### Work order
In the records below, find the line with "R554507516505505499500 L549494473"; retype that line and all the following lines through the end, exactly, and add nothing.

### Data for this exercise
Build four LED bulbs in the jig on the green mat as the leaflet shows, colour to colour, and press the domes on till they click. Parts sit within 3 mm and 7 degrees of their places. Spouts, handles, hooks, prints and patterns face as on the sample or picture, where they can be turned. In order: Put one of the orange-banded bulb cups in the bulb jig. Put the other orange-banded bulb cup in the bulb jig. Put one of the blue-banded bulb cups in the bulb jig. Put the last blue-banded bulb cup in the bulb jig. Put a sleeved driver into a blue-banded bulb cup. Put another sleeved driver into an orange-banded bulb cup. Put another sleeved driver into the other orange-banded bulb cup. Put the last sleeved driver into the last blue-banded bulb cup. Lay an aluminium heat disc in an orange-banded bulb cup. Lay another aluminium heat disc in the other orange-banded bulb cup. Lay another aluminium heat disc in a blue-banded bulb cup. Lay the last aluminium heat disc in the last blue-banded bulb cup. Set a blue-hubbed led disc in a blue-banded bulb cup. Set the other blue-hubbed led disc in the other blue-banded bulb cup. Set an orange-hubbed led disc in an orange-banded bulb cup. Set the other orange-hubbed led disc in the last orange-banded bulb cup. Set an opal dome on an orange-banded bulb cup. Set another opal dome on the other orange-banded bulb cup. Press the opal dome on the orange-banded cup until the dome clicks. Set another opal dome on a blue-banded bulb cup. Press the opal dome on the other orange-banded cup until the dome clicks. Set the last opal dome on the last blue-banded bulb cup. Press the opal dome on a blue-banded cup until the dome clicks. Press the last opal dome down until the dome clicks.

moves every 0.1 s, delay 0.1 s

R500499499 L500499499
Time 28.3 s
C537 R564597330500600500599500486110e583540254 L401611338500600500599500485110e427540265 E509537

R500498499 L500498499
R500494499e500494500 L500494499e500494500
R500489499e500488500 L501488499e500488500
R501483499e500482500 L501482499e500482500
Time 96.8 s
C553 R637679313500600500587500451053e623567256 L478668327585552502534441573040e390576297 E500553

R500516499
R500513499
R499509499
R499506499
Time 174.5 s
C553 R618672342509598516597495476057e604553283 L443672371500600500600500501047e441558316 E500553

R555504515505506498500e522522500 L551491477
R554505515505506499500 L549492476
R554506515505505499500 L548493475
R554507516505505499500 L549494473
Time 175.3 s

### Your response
R554507516505505499500 L549494473
Time 175.3 s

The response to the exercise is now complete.